Когда он ушел, отец засмеялся и сказал с удовольствием:
– Вот это охотник. Вот это я понимаю.
Он был очень доволен, и, когда щенок через несколько дней действительно пропал, он для виду рассердился, даже сказал, что дескать в доме ничего уберечь нельзя, – его неожиданно поддержала няня, сказав: нынче собаку, а завтра самовар унесут, – и сестра моя, необыкновенно любопытная, спросила мать: а потом, мама, пианино, да? – но исчезновение щенка, видимо, нисколько его не огорчило. Чиновник не показывался недели две, потом явился.
– Как собака? – спросил отец.
Тот только широко улыбнулся и ничего не ответил. Щенок этот вырос необыкновенно быстро. Звали его Трезором; и очень часто, когда чиновник приходил к нам, Трезор прибегал вслед за ним, и мы его считали почти собственным. Один раз – отец куда-то уехал, мать читала у себя, был осенний солнечный день – Трезор с высунутым языком и окровавленной мордой выскочил откуда-то из-за угла, бросился ко мне, завизжал, схватил меня зубами за штаны и потащил вон. Я побежал за ним. Мы прошли сквозь еврейский квартал, находившийся на окраине, вышли за город, в поле, и там я увидел чиновника, который неподвижно лежал на траве, лицом вниз. Я тормошил его, звал, пытался заглянуть ему в лицо, но он оставался неподвижен. Трезор лизал его голову, на которой запеклась кровь, растекшаяся по исковерканной лысине. Потом пес сел на задние лапы и завыл; он захлебывался от воя и то визжал, то опять принимался выть. Мне стало очень жутко. Мы были втроем в поле, дул ветерок с реки; страшное старинное ружье валялось рядом с телом чиновника. Не помню, как я добежал домой.

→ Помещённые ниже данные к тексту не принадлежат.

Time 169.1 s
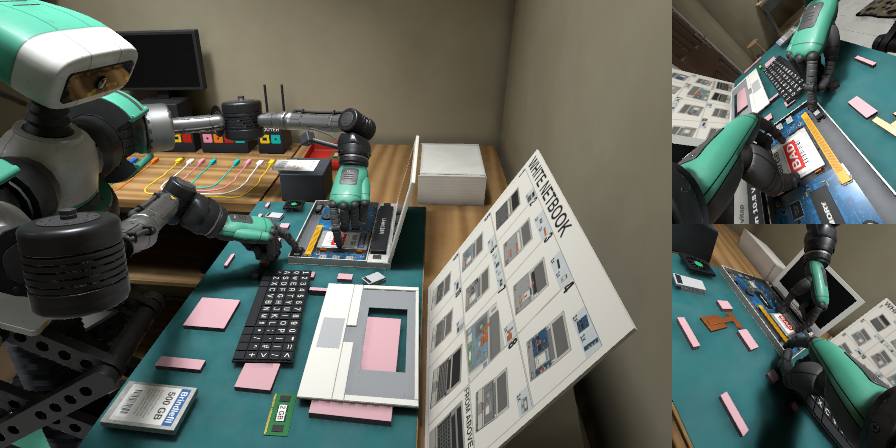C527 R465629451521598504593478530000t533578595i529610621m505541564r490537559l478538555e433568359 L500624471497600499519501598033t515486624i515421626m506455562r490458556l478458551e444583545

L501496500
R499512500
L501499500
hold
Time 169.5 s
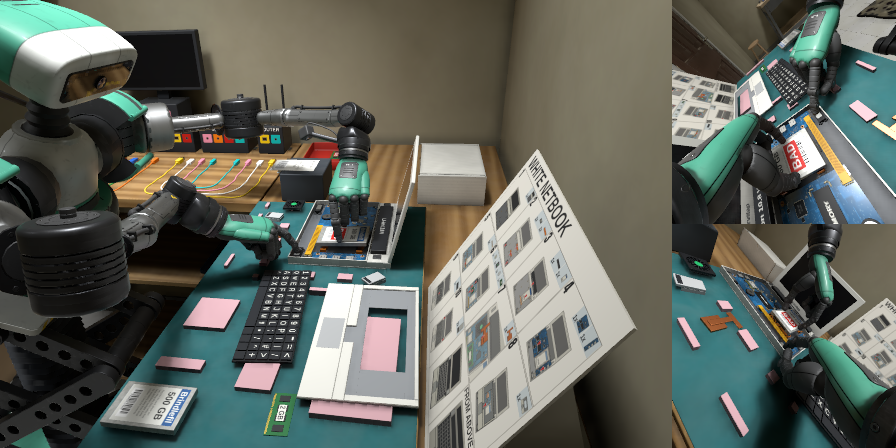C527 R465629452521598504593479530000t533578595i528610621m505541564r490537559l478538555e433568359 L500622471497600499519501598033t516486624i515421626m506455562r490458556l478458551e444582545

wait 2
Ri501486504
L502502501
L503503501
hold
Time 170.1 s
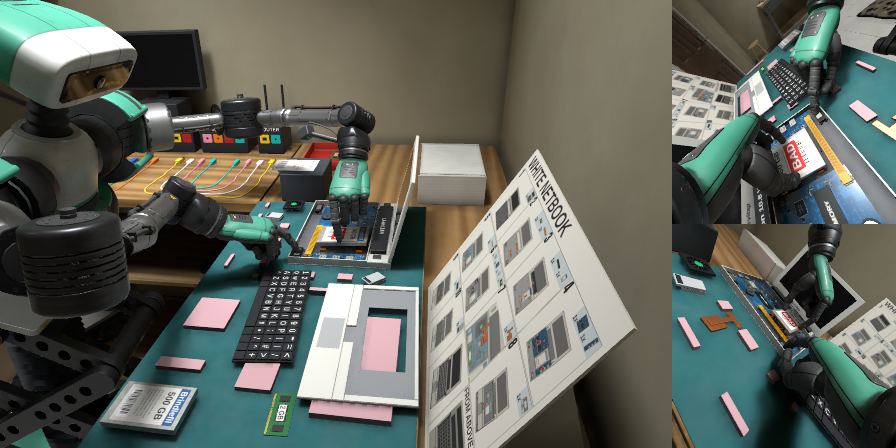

Увидев отца, я тотчас рассказал ему все. Он нахмурился и, не сказав ни слова, ускакал на лошади, которую еще не успели расседлать, так как он только что приехал. Он вернулся через двадцать минут и объяснил, что чиновник, неловко разряжая ружье, пустил себе в лоб весь заряд крупной дроби. Отец был чрезвычайно расстроен несколько дней, не шутил, не смеялся, даже не ласкал меня. За обедом или за ужином он вдруг переставал есть и задумывался.
– Ты о чем? – спрашивала мать.
– Какая бессмысленная вещь! – говорил он. – Как глупо погиб человек! Вот, нет его больше – и ничего не поделаешь.
И только спустя некоторое время он опять стал таким же, как всегда, и по-прежнему каждый вечер рассказывал продолжение бесконечной сказки: как мы всей семьей едем на корабле, которым командую я.
– Маму мы с собой не возьмем, Коля, – говорил он. – Она боится моря и будет только расстраивать храбрых путешественников.